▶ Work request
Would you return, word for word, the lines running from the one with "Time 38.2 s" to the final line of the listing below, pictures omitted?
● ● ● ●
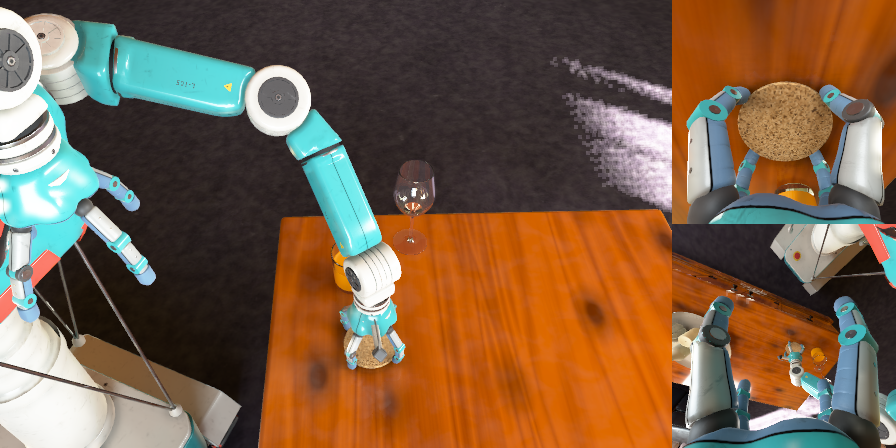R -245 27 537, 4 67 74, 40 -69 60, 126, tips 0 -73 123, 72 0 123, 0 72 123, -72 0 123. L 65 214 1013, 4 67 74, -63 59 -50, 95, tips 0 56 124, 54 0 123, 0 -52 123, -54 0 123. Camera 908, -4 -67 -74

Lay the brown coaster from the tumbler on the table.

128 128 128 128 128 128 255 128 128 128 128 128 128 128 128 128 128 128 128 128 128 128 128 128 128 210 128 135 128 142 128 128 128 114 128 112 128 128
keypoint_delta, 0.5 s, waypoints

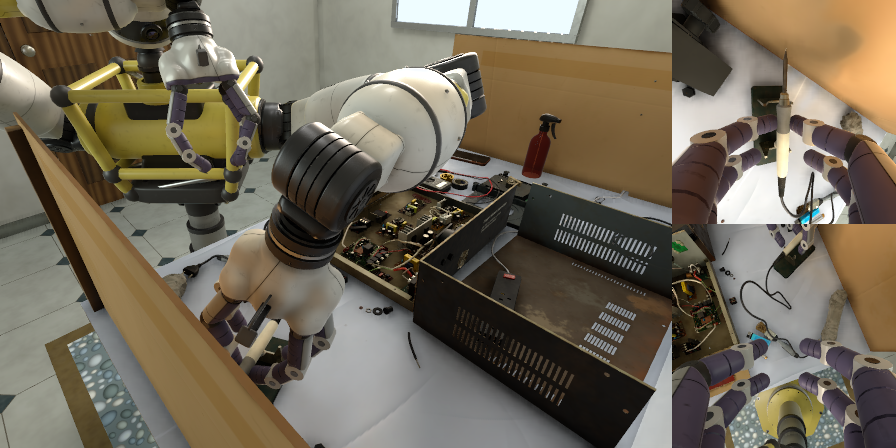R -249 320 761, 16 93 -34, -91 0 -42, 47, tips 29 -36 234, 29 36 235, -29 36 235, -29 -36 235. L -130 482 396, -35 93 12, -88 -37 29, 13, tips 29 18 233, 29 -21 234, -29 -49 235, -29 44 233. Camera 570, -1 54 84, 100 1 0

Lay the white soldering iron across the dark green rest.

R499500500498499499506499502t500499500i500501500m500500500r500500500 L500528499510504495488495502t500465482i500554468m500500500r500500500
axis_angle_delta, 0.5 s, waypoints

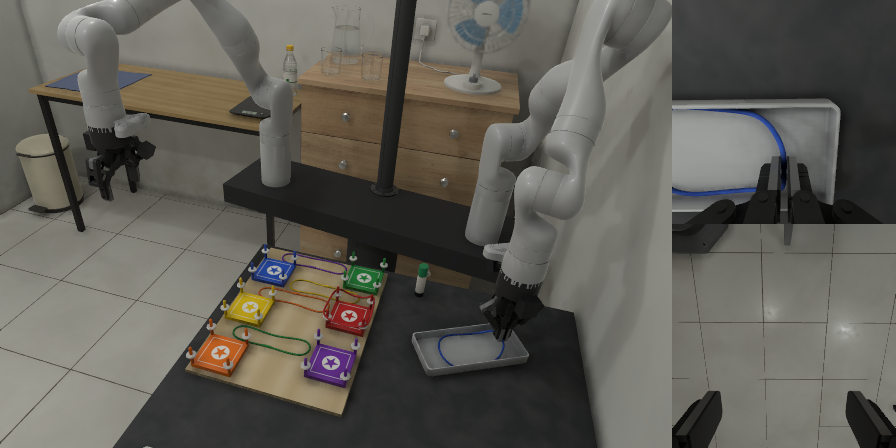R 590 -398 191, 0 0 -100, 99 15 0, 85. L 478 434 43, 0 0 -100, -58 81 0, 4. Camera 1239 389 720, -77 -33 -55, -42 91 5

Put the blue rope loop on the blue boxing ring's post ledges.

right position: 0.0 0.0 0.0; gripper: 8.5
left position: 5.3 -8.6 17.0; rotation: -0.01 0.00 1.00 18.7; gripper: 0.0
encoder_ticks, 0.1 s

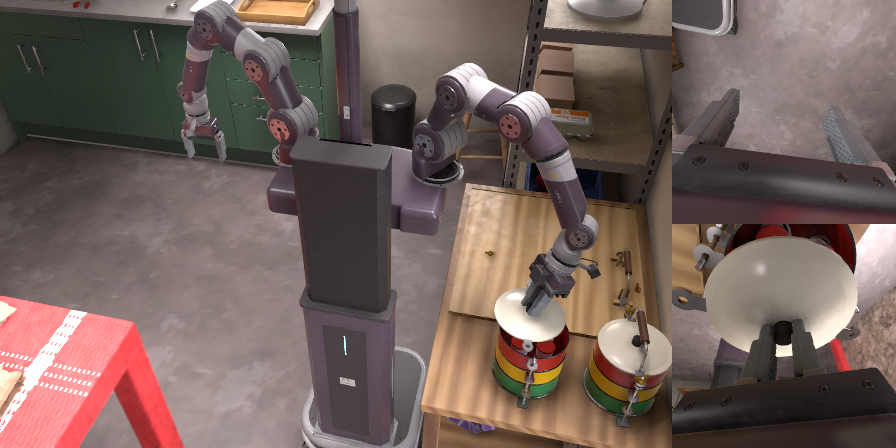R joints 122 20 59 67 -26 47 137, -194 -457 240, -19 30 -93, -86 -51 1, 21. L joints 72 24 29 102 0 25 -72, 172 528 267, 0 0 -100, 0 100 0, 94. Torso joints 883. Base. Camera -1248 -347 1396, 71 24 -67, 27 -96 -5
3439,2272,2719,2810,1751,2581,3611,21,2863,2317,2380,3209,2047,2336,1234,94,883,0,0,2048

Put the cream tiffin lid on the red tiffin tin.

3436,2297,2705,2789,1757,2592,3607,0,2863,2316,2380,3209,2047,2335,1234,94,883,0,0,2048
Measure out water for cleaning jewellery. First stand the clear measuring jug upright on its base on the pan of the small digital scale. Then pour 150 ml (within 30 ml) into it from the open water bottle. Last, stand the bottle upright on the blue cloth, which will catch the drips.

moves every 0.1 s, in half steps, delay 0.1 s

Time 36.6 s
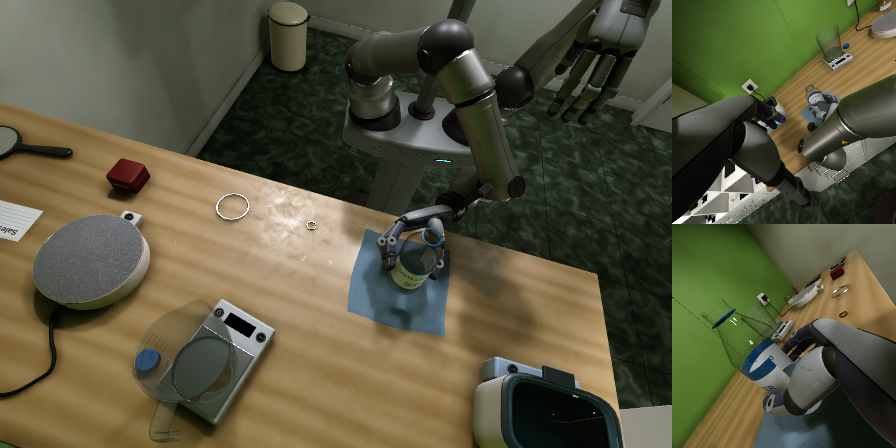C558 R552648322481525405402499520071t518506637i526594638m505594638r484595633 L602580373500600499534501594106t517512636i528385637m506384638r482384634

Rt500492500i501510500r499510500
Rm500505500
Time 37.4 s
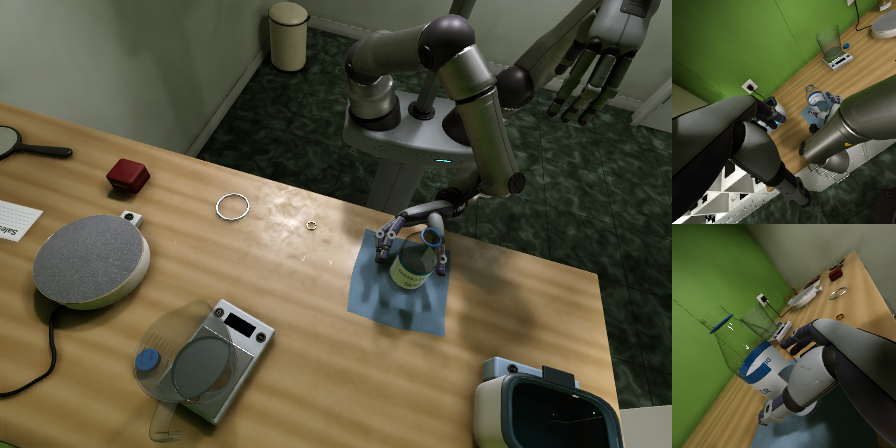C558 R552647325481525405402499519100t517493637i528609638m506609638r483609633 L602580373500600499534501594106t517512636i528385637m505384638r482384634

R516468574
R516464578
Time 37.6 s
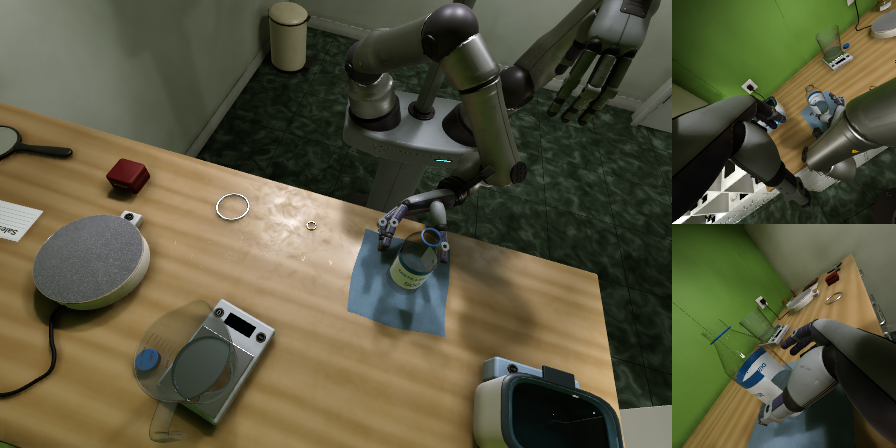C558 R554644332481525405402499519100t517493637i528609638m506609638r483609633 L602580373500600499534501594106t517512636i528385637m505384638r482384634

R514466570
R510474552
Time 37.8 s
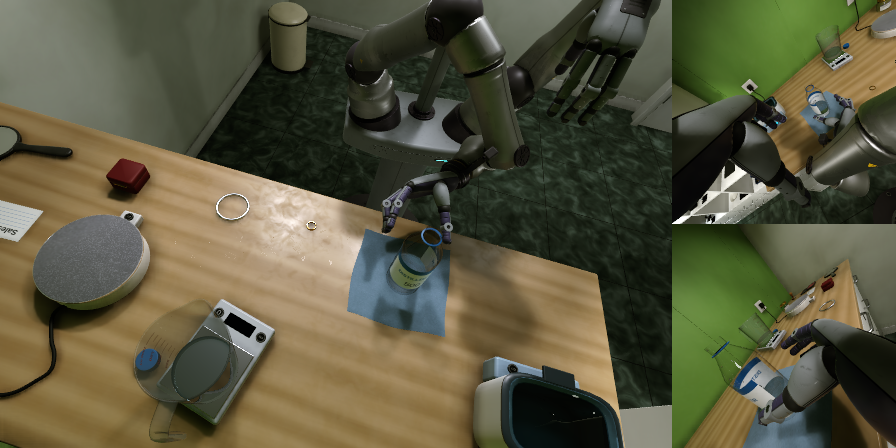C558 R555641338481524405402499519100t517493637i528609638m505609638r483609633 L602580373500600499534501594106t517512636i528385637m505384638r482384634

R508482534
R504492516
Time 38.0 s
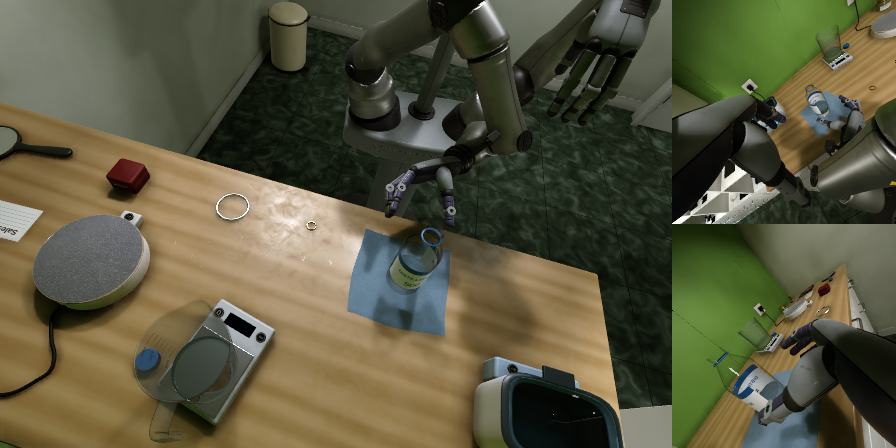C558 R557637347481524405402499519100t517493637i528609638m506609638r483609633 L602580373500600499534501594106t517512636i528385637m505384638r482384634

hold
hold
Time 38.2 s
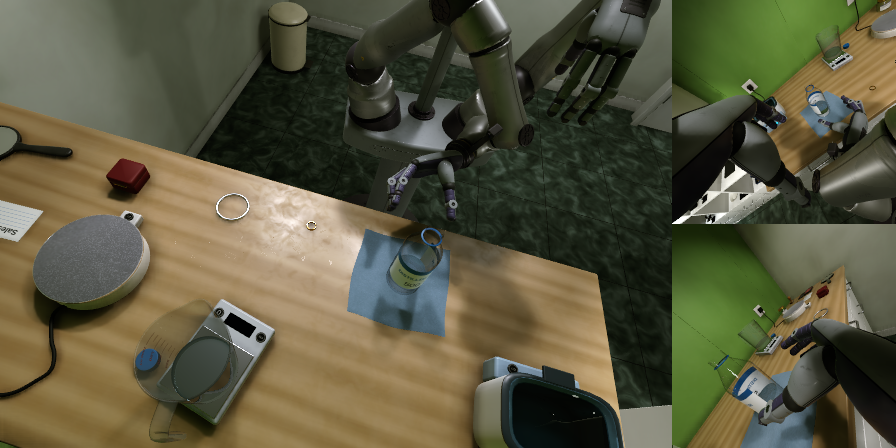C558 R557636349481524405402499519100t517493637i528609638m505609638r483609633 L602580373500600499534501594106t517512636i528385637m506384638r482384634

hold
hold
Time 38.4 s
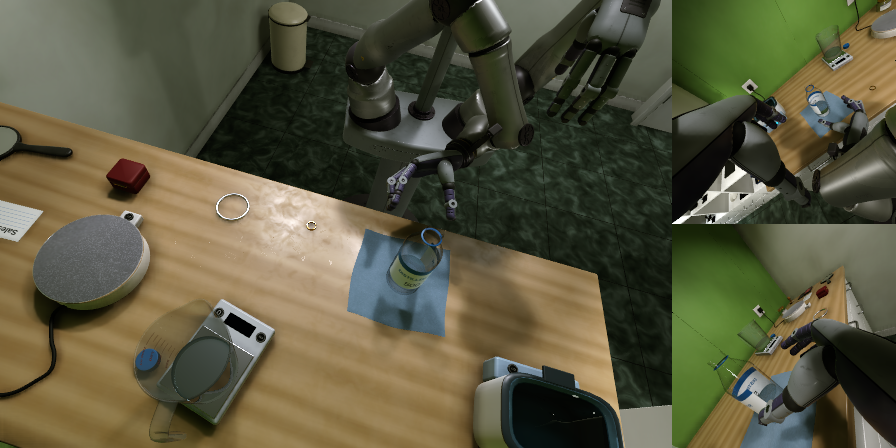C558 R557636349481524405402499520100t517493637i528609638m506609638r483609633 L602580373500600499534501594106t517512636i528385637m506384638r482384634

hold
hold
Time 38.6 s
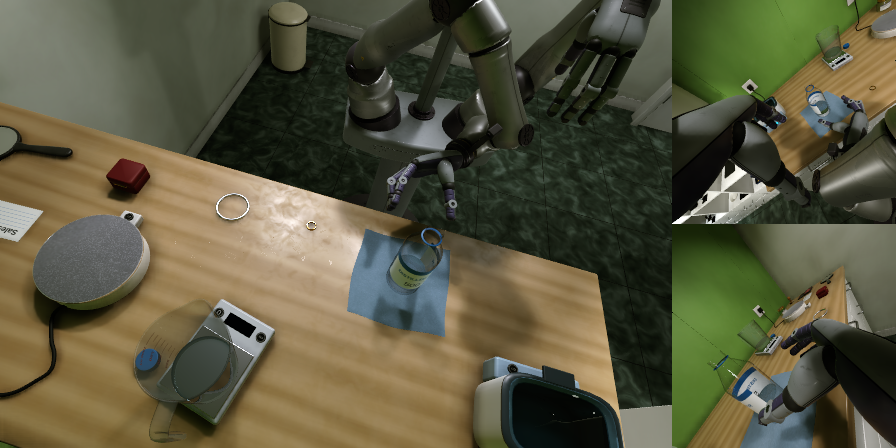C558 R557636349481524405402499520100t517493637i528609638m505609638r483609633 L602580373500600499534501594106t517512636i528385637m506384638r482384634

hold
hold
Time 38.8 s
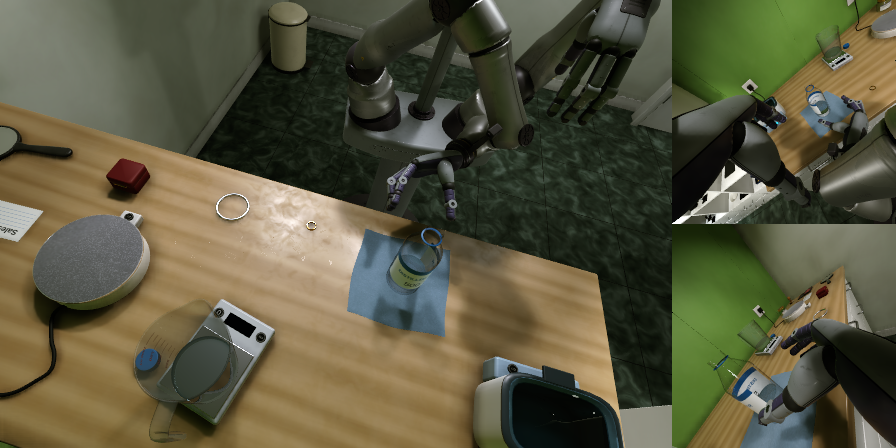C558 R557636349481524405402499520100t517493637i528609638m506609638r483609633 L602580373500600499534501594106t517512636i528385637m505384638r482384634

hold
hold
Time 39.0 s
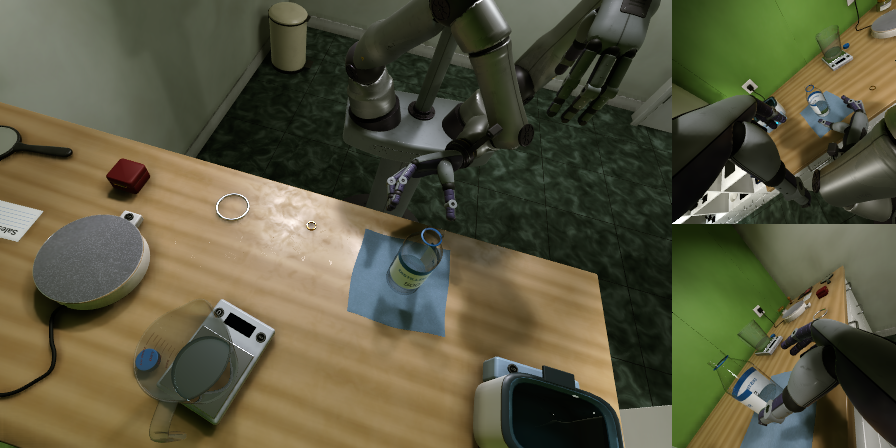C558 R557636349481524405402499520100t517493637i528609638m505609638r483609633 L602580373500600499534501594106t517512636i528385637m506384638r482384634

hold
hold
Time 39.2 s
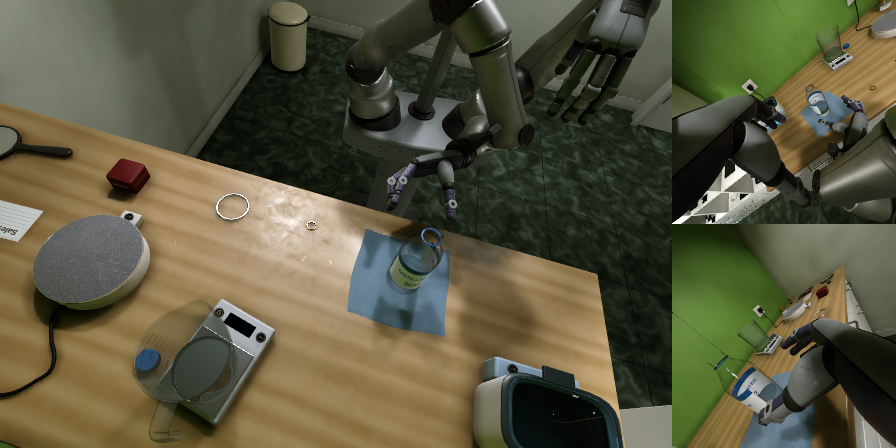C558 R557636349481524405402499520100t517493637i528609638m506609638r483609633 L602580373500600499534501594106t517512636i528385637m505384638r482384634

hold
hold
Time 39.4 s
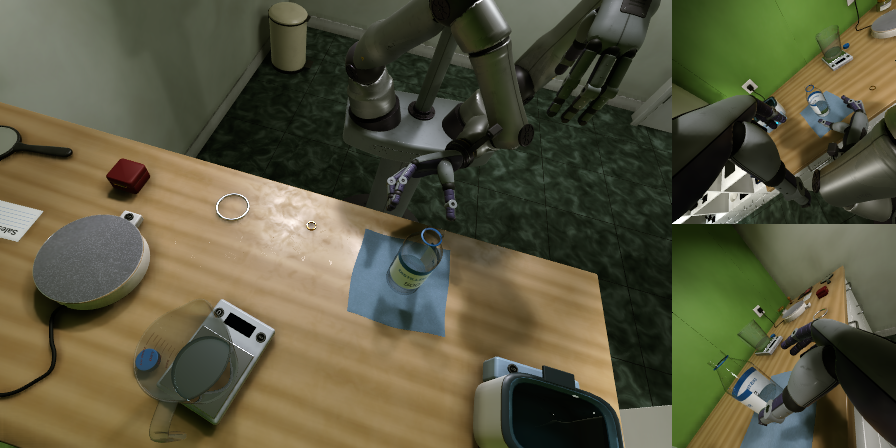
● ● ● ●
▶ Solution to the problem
Time 38.2 s
C558 R557636349481524405402499519100t517493637i528609638m505609638r483609633 L602580373500600499534501594106t517512636i528385637m506384638r482384634

hold
hold
Time 38.4 s
C558 R557636349481524405402499520100t517493637i528609638m506609638r483609633 L602580373500600499534501594106t517512636i528385637m506384638r482384634

hold
hold
Time 38.6 s
C558 R557636349481524405402499520100t517493637i528609638m505609638r483609633 L602580373500600499534501594106t517512636i528385637m506384638r482384634

hold
hold
Time 38.8 s
C558 R557636349481524405402499520100t517493637i528609638m506609638r483609633 L602580373500600499534501594106t517512636i528385637m505384638r482384634

hold
hold
Time 39.0 s
C558 R557636349481524405402499520100t517493637i528609638m505609638r483609633 L602580373500600499534501594106t517512636i528385637m506384638r482384634

hold
hold
Time 39.2 s
C558 R557636349481524405402499520100t517493637i528609638m506609638r483609633 L602580373500600499534501594106t517512636i528385637m505384638r482384634

hold
hold
Time 39.4 s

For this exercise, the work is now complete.